The lineage here is the single-writer principle, familiar from high-throughput designs like the LMAX architecture, meeting the dependency rule of clean and hexagonal architecture, where the core defines contracts and only an outer adapter is allowed to touch the database. The reflex objection is that one writer is a scaling bottleneck. At the scale this serves, a single operator running a bounded ingestion cadence, the serialization is not a cost I am paying. It is the feature I am buying: one place to reason about correctness, one place to audit, one throat to choke.
The honest seam
The transaction commits, and for a moment the system is in an awkward state. The record now holds the new facts, but the graph the analyst actually queries is a separate store, and it has not been rebuilt yet. The record is ahead of the projection. This window is unavoidable the moment you split a system of record from a derived view, and the only real choice is whether to hide it or name it.
I chose to name it. The manifest's status walks through an explicit sequence: the record is committed, the projection is marked pending, the rebuild runs, and only then is the batch marked complete. The pending state is a real, observable thing, not an implied gap between two lines of code. This is the transactional outbox pattern in spirit: commit to the authoritative store, record that a downstream propagation is owed, and carry it out as a tracked step rather than a hopeful side effect. Naming the gap does not close it, and it is not meant to. It converts an eventual-consistency window from a silent risk into a property you can monitor, alert on, and reason about.
What is actually mine to claim
Walk back through the crossing and almost every primitive has a citation. The enriched manifest is an annotation pipeline. The ordered agents over a shared workspace are a blackboard. The matching cascade is record linkage and the merge flattening is union-find. The one privileged writer is the single-writer principle wearing the dependency rule. The named pending state is an outbox. I did not invent any of these, and pretending otherwise would be both false and unnecessary.
What I will stand behind is the assembly and what it is assembled for. The contribution is a trust boundary for machine-generated facts: treat a model's output as a proposal with no standing, route it through a gate that is empowered to refuse it, and grant exactly one component the authority to admit what survives, with the whole crossing legible to a single operator. Plenty of LLM pipelines write model output directly into their store because each step looked reasonable on its own. Drawing one hard line between proposal and record, and putting a single writer on the far side of it, is the move most of them skip, and it is the move that determines whether you can ever answer for what your system believes.
That boundary will only get more important.

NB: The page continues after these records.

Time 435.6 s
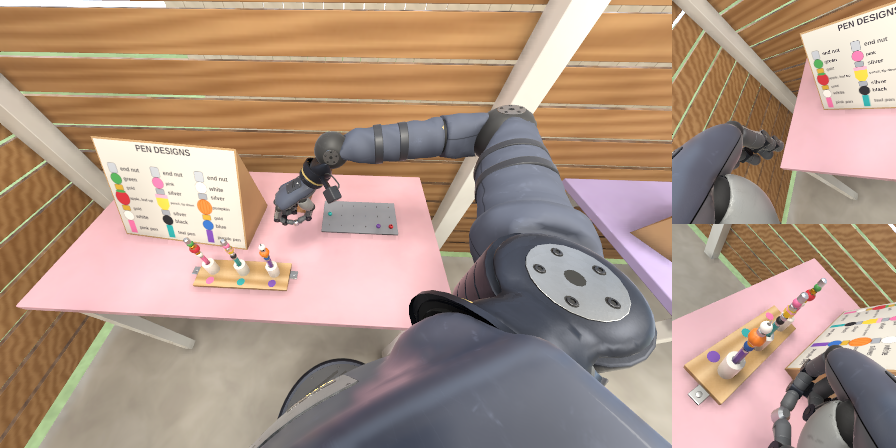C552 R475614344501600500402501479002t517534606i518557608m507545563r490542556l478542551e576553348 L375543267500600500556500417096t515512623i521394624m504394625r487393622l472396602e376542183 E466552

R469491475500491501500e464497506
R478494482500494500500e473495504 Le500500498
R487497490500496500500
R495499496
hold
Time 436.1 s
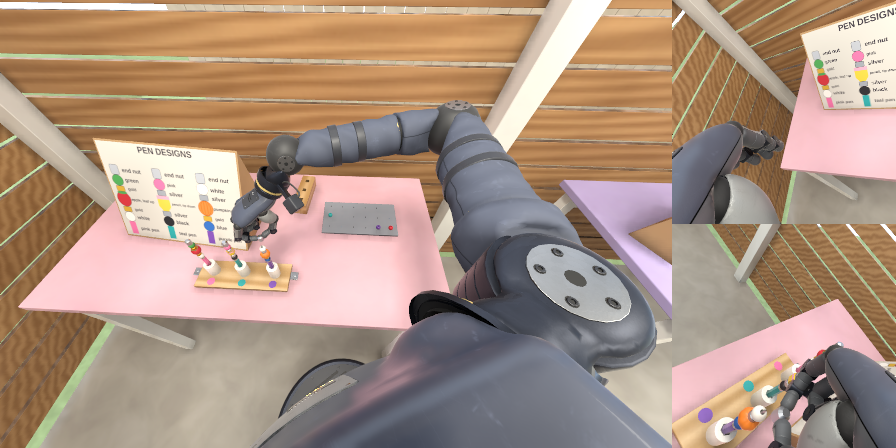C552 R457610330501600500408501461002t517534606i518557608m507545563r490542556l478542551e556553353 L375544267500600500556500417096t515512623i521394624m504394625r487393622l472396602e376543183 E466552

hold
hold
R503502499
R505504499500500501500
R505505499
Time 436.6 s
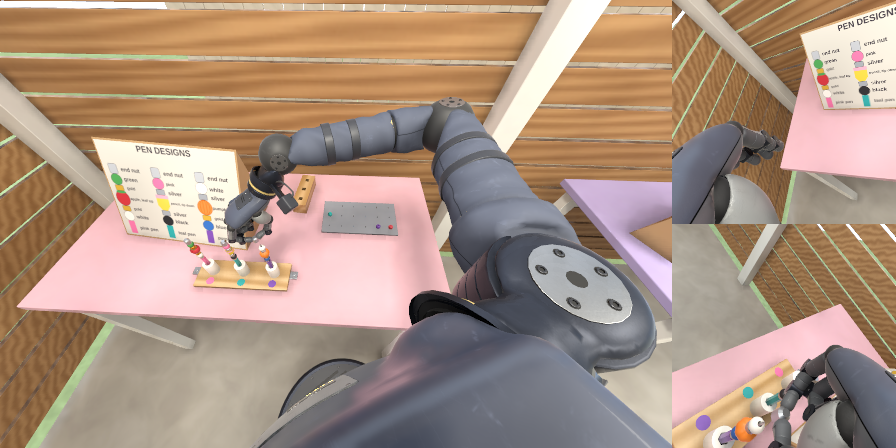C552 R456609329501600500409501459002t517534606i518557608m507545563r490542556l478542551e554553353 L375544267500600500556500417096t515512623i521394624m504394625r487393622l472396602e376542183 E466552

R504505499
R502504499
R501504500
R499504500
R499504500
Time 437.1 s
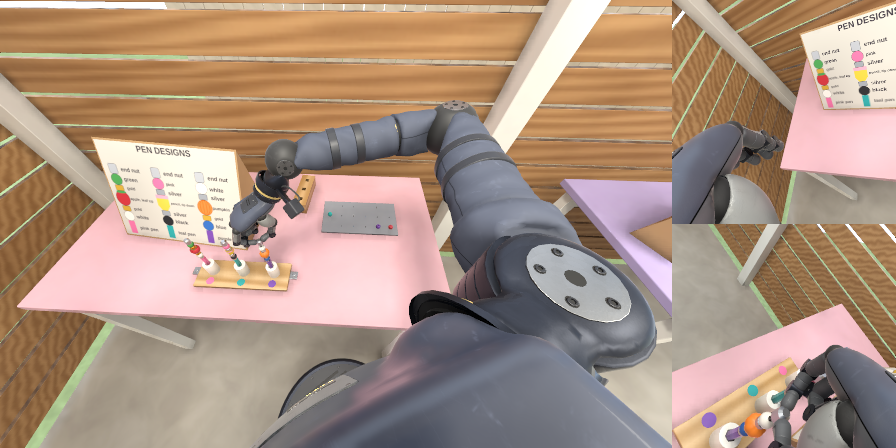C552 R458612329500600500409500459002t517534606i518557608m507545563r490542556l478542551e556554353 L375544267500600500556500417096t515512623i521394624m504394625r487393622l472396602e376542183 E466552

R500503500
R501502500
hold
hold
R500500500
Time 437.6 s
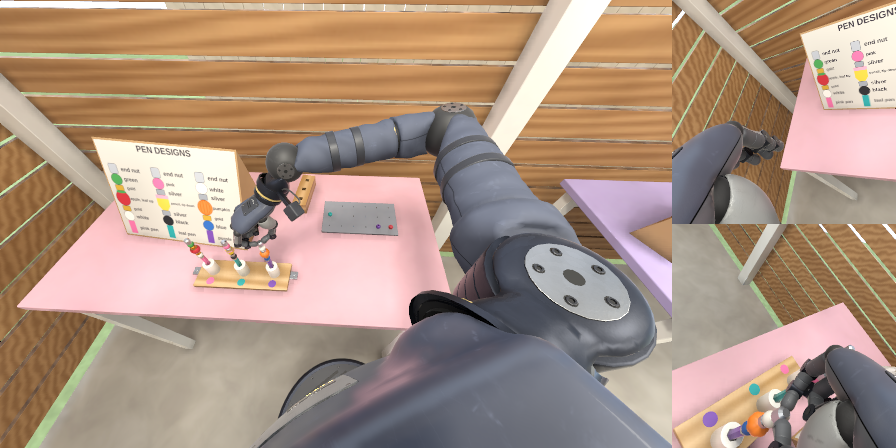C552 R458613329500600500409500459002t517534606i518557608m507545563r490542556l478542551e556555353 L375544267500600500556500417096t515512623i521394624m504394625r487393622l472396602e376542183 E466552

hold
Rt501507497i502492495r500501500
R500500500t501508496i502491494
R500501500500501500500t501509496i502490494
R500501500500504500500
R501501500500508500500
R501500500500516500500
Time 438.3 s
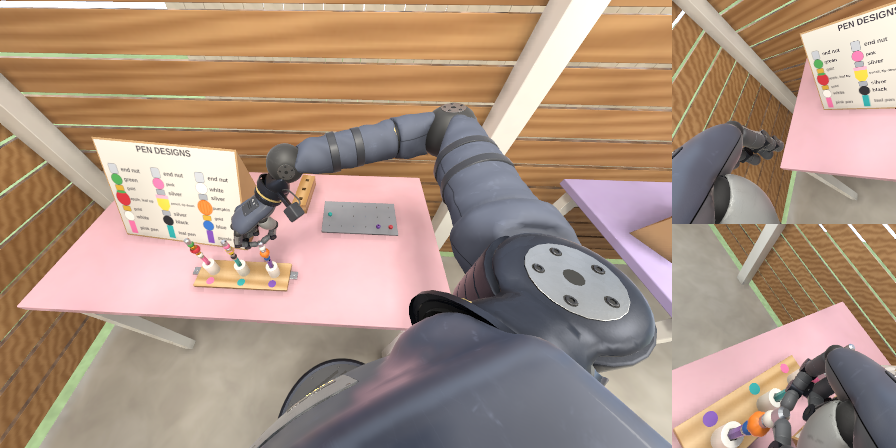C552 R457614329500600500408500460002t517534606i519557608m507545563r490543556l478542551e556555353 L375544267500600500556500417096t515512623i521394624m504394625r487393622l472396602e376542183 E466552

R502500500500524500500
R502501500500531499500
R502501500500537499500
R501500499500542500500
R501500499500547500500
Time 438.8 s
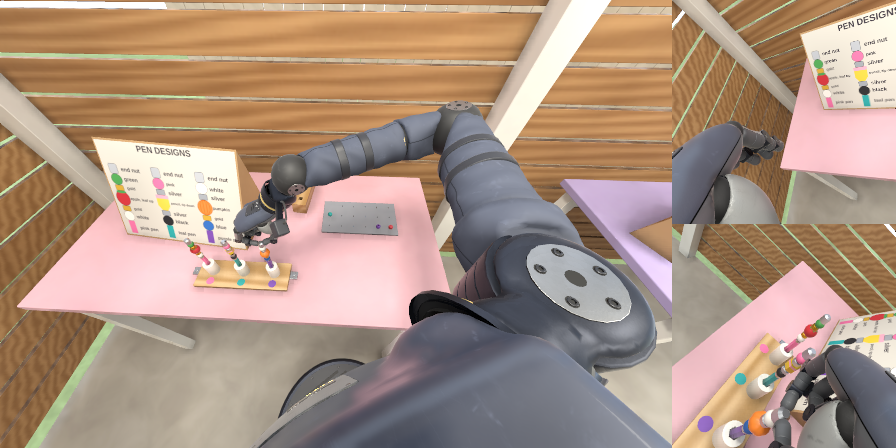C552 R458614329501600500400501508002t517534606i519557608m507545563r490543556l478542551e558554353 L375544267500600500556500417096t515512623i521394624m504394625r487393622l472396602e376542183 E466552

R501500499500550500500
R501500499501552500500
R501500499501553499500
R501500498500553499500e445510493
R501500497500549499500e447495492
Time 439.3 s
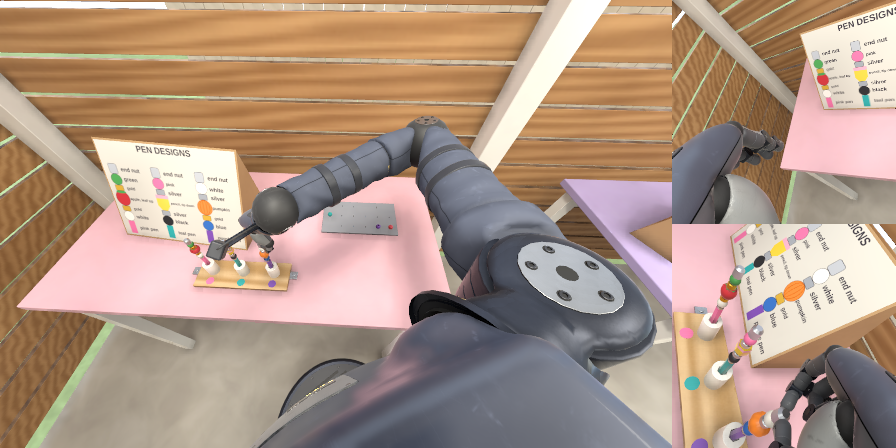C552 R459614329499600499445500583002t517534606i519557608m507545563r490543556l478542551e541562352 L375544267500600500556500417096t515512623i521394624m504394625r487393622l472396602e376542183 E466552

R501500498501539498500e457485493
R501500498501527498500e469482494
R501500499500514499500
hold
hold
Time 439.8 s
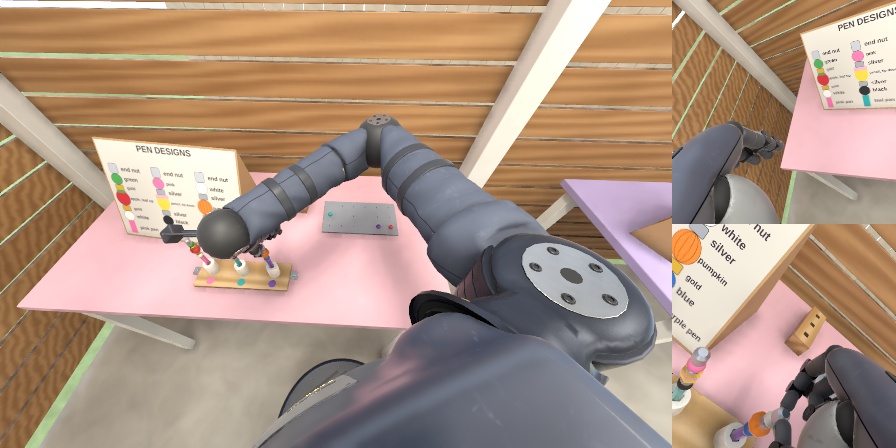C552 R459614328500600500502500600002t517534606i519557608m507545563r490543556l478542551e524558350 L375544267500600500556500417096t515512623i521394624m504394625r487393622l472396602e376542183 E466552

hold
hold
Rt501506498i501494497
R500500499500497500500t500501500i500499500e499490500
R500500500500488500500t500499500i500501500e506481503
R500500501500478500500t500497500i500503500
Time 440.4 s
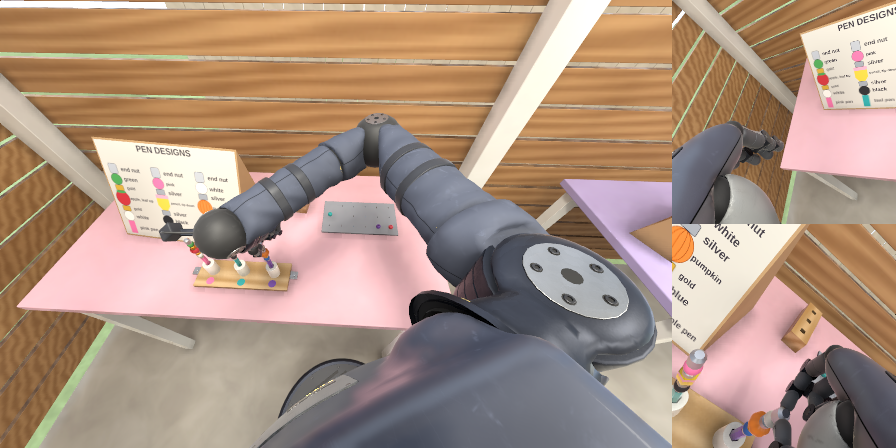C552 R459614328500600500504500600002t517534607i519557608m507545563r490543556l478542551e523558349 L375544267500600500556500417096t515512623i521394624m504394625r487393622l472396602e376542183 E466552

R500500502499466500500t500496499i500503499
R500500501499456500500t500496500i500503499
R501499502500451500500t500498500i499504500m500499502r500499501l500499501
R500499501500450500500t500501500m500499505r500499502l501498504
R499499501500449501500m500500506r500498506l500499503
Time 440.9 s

As extraction models improve, their proposals will look more and more like finished facts, and the temptation to let them write directly will grow in exact proportion to how convincing they become. The bet embedded in this design is that the boundary matters most precisely when the proposals are good enough to wave through on reflex. The question to carry forward is not whether your model is accurate enough to trust. It is whether, the day it is wrong, you can point to the one place where the wrong thing was admitted, and say who let it in.
This describes a general pattern for committing LLM-extracted entities into a versioned graph store; implementation specifics are illustrative.